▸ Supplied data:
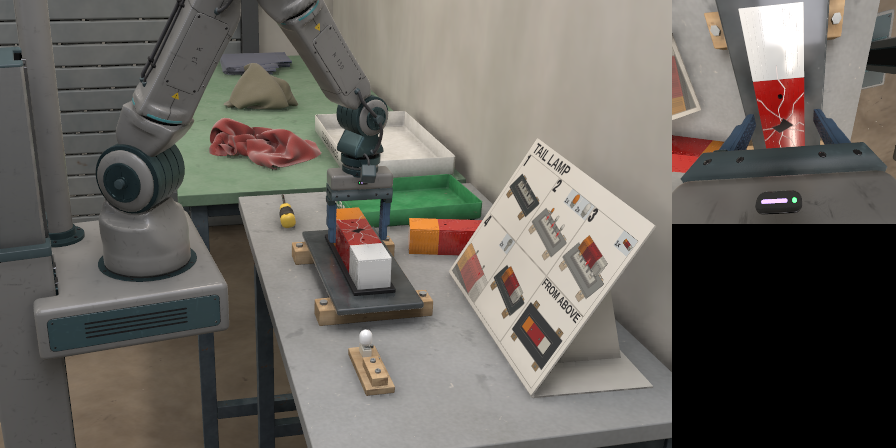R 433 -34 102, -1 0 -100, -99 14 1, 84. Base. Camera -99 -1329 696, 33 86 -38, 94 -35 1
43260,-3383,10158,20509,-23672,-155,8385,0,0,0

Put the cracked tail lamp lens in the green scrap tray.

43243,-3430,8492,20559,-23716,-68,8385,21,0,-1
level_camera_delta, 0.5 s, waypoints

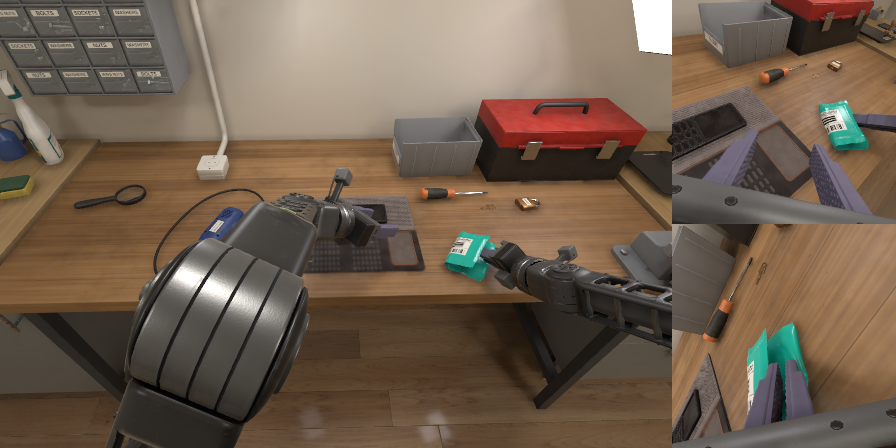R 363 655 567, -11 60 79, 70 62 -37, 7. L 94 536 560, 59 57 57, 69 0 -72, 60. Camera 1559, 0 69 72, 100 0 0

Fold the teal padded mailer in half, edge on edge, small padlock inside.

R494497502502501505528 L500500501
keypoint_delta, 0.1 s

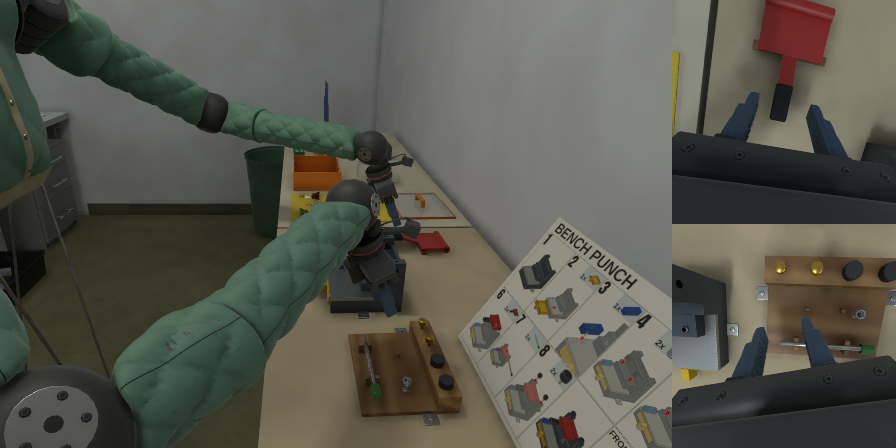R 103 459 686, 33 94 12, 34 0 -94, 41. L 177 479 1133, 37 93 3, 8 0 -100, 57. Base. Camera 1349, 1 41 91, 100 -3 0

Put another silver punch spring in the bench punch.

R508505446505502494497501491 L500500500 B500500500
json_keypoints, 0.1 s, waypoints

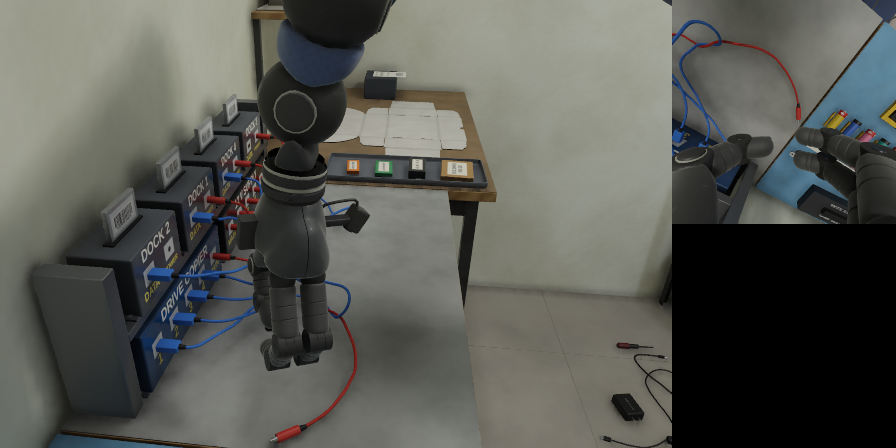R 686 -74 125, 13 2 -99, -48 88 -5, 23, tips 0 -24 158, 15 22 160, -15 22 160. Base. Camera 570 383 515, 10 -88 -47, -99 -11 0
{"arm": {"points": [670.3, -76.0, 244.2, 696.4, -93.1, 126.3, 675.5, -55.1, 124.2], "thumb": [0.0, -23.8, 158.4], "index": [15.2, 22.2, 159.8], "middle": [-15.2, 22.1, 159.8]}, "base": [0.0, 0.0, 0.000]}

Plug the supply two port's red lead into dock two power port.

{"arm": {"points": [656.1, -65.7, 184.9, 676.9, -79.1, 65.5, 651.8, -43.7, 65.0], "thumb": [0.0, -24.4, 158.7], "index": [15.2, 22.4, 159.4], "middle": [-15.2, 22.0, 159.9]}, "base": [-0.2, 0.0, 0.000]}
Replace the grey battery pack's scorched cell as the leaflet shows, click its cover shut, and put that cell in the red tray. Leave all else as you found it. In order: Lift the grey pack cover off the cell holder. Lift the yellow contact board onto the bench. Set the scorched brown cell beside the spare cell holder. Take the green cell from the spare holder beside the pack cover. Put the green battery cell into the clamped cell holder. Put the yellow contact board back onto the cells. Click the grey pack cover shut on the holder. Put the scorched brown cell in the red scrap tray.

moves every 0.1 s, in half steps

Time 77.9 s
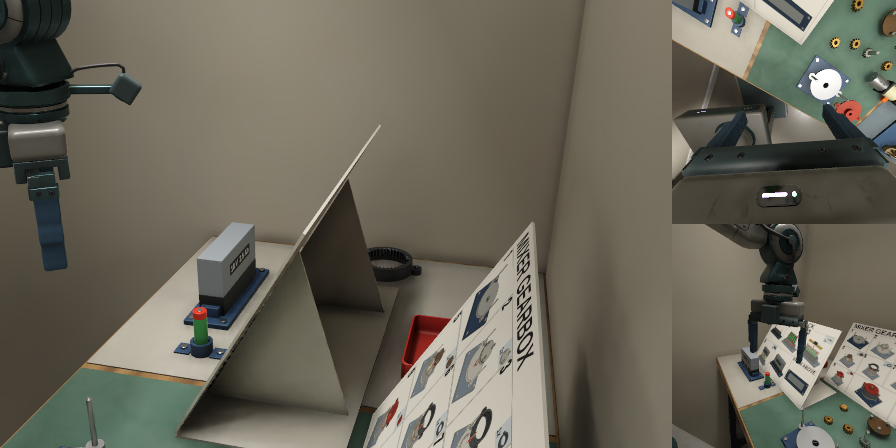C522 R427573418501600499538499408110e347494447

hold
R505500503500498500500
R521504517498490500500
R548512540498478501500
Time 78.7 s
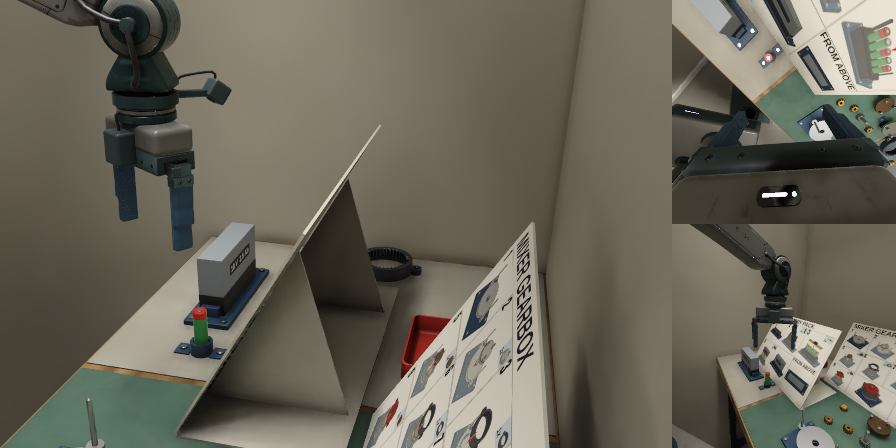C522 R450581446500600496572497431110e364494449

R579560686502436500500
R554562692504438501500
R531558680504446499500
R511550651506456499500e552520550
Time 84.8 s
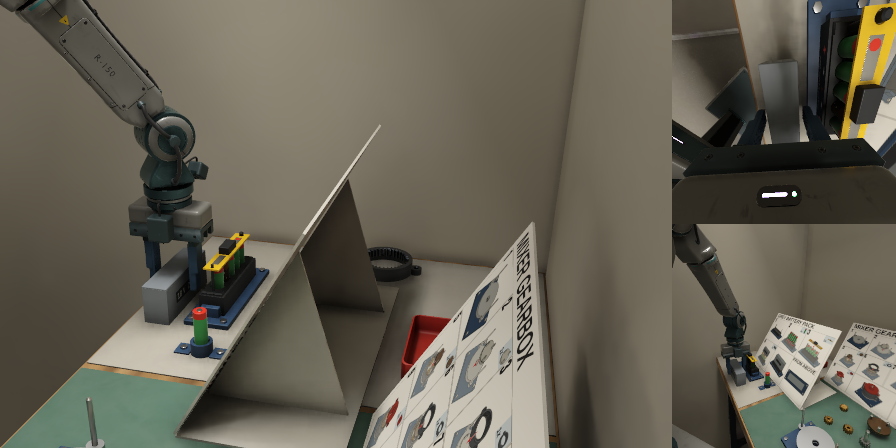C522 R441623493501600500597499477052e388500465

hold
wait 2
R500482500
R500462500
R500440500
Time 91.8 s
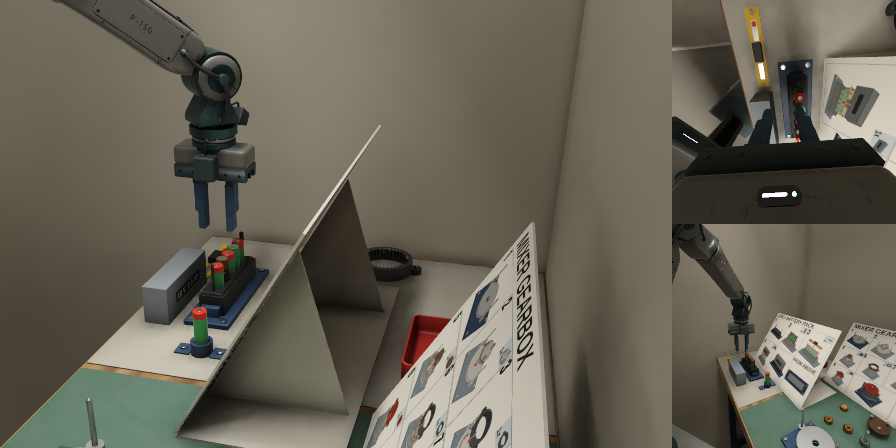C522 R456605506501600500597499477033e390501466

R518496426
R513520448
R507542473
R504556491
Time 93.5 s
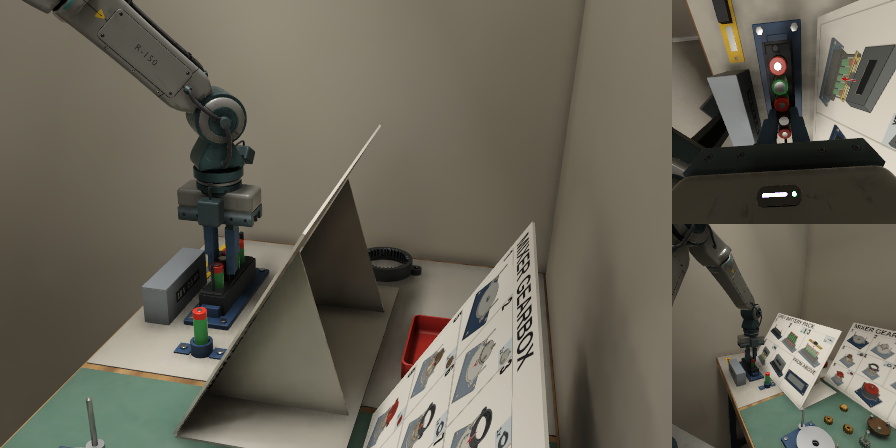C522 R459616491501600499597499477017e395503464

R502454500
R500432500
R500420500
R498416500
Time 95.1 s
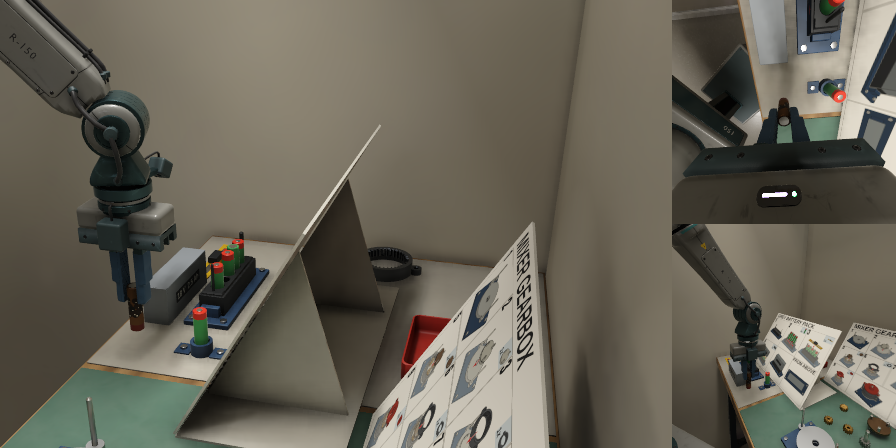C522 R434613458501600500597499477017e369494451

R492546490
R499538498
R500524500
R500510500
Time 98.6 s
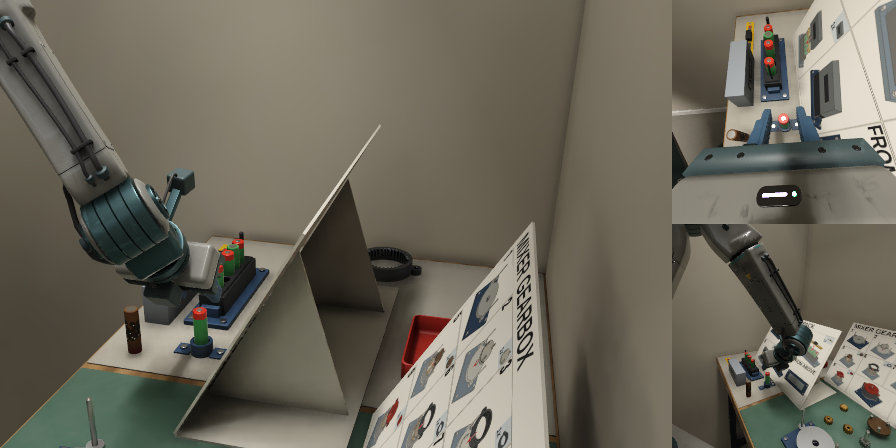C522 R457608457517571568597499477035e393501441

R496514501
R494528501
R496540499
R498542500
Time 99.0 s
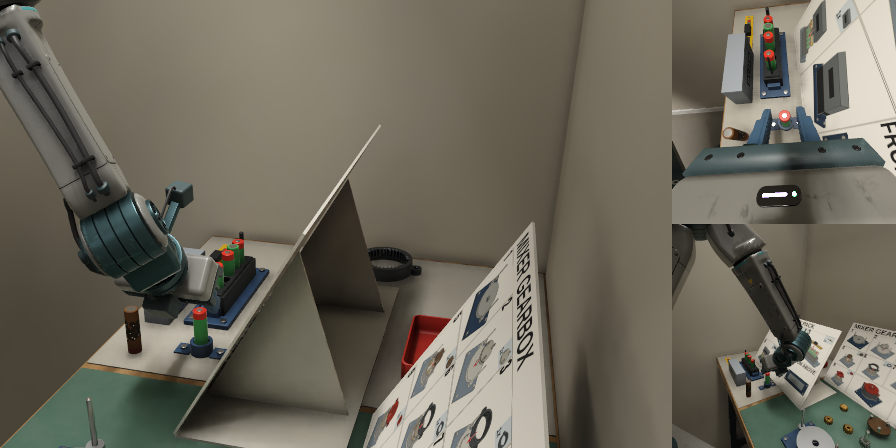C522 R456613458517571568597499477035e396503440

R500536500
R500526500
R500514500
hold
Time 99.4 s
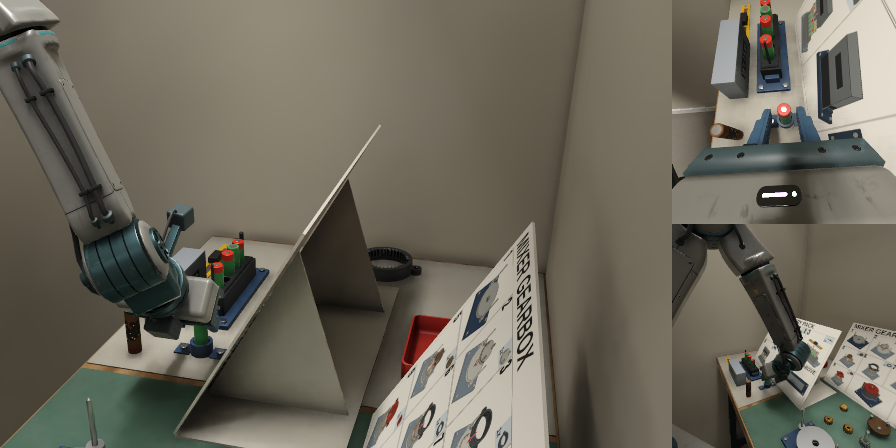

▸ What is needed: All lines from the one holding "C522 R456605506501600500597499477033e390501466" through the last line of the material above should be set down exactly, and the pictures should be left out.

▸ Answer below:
C522 R456605506501600500597499477033e390501466

R518496426
R513520448
R507542473
R504556491
Time 93.5 s
C522 R459616491501600499597499477017e395503464

R502454500
R500432500
R500420500
R498416500
Time 95.1 s
C522 R434613458501600500597499477017e369494451

R492546490
R499538498
R500524500
R500510500
Time 98.6 s
C522 R457608457517571568597499477035e393501441

R496514501
R494528501
R496540499
R498542500
Time 99.0 s
C522 R456613458517571568597499477035e396503440

R500536500
R500526500
R500514500
hold
Time 99.4 s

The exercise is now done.